From: "Ananyev, Konstantin" <konstantin.ananyev@intel.com>
To: "Richardson, Bruce" <bruce.richardson@intel.com>,
"dev@dpdk.org" <dev@dpdk.org>
Subject: Re: [dpdk-dev] Making space in mbuf data-structure
Date: Tue, 15 Jul 2014 09:31:20 +0000 [thread overview]
Message-ID: <2601191342CEEE43887BDE71AB97725821338148@IRSMSX105.ger.corp.intel.com> (raw)

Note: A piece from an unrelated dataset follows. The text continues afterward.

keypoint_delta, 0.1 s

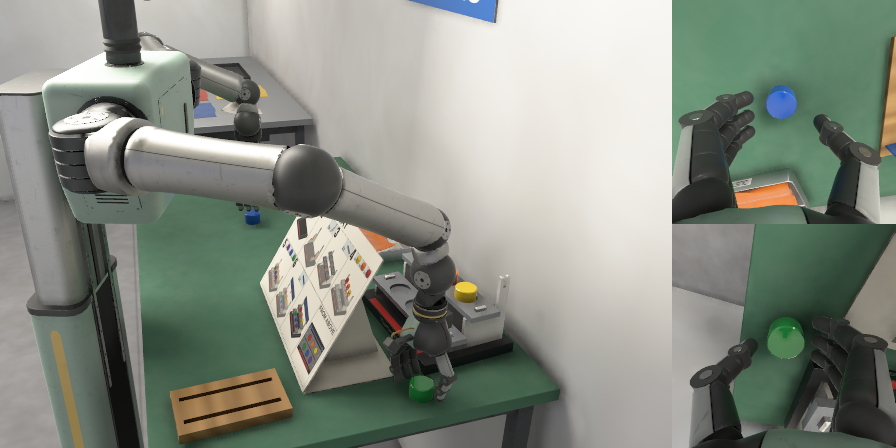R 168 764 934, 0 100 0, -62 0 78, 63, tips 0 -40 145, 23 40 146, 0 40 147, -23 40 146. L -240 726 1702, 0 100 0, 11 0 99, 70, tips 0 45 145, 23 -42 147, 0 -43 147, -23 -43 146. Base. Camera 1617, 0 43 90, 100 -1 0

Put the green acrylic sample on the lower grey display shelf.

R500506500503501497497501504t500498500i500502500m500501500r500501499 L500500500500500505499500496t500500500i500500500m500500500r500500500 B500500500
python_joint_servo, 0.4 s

In-Reply-To: <59AF69C657FD0841A61C55336867B5B02CF13E32@IRSMSX103.ger.corp.intel.com>
Hi Bruce,
> -----Original Message-----
> From: dev [mailto:dev-bounces@dpdk.org] On Behalf Of Richardson, Bruce
> Sent: Friday, July 04, 2014 12:39 AM
> To: dev@dpdk.org
> Subject: [dpdk-dev] Making space in mbuf data-structure
>
> Hi all,
>
> At this stage it's been well recognised that we need to make more space in the mbuf data structure for new fields. We in Intel have
> had some discussion on this and this email is to outline what our current thinking and approach on this issue is, and look for additional
> suggestions and feedback.
>
> Firstly, we believe that there is no possible way that we can ever fit all the fields we need to fit into a 64-byte mbuf, and so we need to
> start looking at a 128-byte mbuf instead. Examples of new fields that need to fit in, include - 32-64 bits for additional offload flags, 32-
> bits more for filter information for support for the new filters in the i40e driver, an additional 2-4 bytes for storing info on a second
> vlan tag, 4-bytes for storing a sequence number to enable packet reordering in future, as well as potentially a number of other fields
> or splitting out fields that are superimposed over each other right now, e.g. for the qos scheduler. We also want to allow space for use
> by other non-Intel NIC drivers that may be open-sourced to dpdk.org in the future too, where they support fields and offloads that
> our hardware doesn't.
>
> If we accept the fact of a 2-cache-line mbuf, then the issue becomes how to rework things so that we spread our fields over the two
> cache lines while causing the lowest slow-down possible. The general approach that we are looking to take is to focus the first cache
> line on fields that are updated on RX , so that receive only deals with one cache line. The second cache line can be used for application
> data and information that will only be used on the TX leg. This would allow us to work on the first cache line in RX as now, and have the
> second cache line being prefetched in the background so that it is available when necessary. Hardware prefetches should help us out
> here. We also may move rarely used, or slow-path RX fields e.g. such as those for chained mbufs with jumbo frames, to the second
> cache line, depending upon the performance impact and bytes savings achieved.
>
> With this approach, we still need to make space in the first cache line for information for the new or expanded receive offloads. First
> off the blocks is to look at moving the mempool pointer into the second cache line. This will free-up 8 bytes in cache line 0, with a field
> that is only used when cleaning up after TX. A prototype patch for this change is given below, for your review and comment. Initial
> quick tests with testpmd (testpmd -c 600 -n 4 -- --mbcache=250 --txqflags=0xf01 --burst=32 --txrst=32 --txfreet=32 --rxfreet=32 --
> total-num-mbufs=65536), and l3fwd (l3fwd -c 400 -n 4 -- -p F -P --config="(0,0,10),(1,0,10),(2,0,10),(3,0,10)") showed only a slight
> performance decrease with testpmd and equal or slightly better performance with l3fwd. These would both have been using the
> vector PMD - I haven't looked to change the fallback TX implementation yet for this change, since it's not as performance optimized
> and hence cycle-count sensitive.
Regarding code changes itself:
If I understand your code changes correctly:
ixgbe_tx_free_bufs() will use rte_mempool_put_bulk() *only* if all mbufs in the bulk belong to the same mempool.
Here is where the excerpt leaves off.